The Good Life
Lush Pastures is failing to live up to its name as the rain goes on a summer break.
Here’s a new definition for an optimist: someone who buys a rain gauge in Wairarapa in January. It could well be the new meaning for dumbo, too, but I’ll live with that.
After weeks without significant rain, our gardens have been gasping between waterings, and our once lush, green paddocks have become brown and dusty and depressing. Born-again optimist that I am, I hoped buying an instrument for measuring a thing that, for all intents and purposes, has ceased to exist, was just the sort of stupid gesture the weather gods might appreciate, and that they might then see their way to filling the thing. So far, they haven’t. And if they don’t, sod them.
This, though I can hardly believe it, is our third summer in the country, and I’ve still to acclimatise to a climate where summer means sunshine, lots and lots and lots of sunshine. I’m not confident that I will ever get used to it. I lived in Auckland for more than 30 years and never got the hang of its often crappy summers. Up there, this time of year usually involved rain at inopportune times and unpleasant humidity all the time, which did nothing for my still wonderfully thick, dark and lustrous hair (so I’m told!), and less still for my state of mind when sitting on a badly air-conditioned bus next to a bloke with BO on my way home from another day at a dying newspaper.
Down here, rain arriving at inopportune or any other times would sate the garden, revive the patchy brown lawn, cool my head of lustrous hair and provide Xanthe, Elizabeth Jane and the rest of Miles the sheep farmer’s flock of pretty, gentle ewes with more fresh, green grass to eat, instead of supplementary feed.
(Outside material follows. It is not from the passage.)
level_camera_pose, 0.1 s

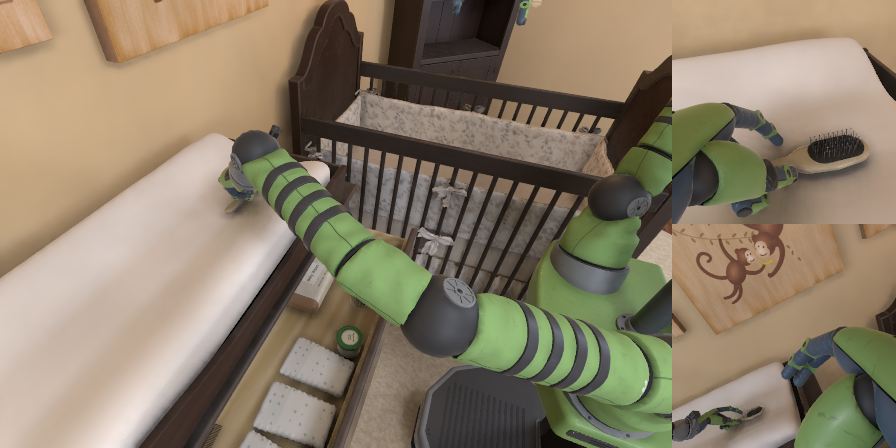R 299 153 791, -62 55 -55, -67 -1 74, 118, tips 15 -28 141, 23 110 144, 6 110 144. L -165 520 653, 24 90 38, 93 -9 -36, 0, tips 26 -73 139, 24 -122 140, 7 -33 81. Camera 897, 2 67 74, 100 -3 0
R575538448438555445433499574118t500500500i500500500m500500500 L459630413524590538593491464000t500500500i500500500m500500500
We’ve been handfeeding them lashings of plums, which keeps them happy, but not full.
For weeks now, Miles has been arriving each morning with a trailer load of what farmers call baleage, we call “stinkage” and the ewes call breakfast.
For the uninitiated – which used to be us – baleage is grass cut into hay, then collected by an enormous and rather frightening bailing machine, which shrink wraps the hay in plastic to keep oxygen out and moisture in. This was done in spring, with the Big Dry in mind. Stinkage is very high in food value and keeps the ewes going now the pastures are brown.
Though, of course, not all pastures are brown. Some farms in the district have commercial irrigation systems drawing water from bores. The contrast between the water haves and the water have-nots is stark. On one side of a road there will be green fields, on the other, paddocks that look like ours, which, I began thinking recently, don’t look entirely dissimilar to Australia’s drought-stricken farms.
As I’m a bit thick, it dawned on me only after we moved that, living on the east coast of the North Island, we are in one of the driest areas of the country, so all that summer brown is what normal looks like. Perhaps, I started to think, I shouldn’t worry too much. But even I’m not that thick. Climate change is only going to make the Wairarapa and Lush Places drier.
Just before Christmas, a Niwa report commissioned by the Greater Wellington Regional Council contained predictions of more and longer droughts ahead, and of 10 or more consecutive – note, the “or more” and “consecutive” – days a year of greater than 30ºC heat. So the troubles of Australia’s east coast – years-long drought, empty rivers, extreme heat and wild fires – may well become ours, too. Which only made it more chilling that, the week I bought the rain gauge, we woke up to find a sun made the colour of a blood orange by smoke from Australia’s distressing and disastrous bush fires.
Red sky in the morning used to be a folksy prediction for shepherds about the day ahead. Now, it feels like a daunting omen, even to a born-again optimist.
The troubles of Australia’s east coast – yearslong drought, empty rivers, wild fires – may become ours, too.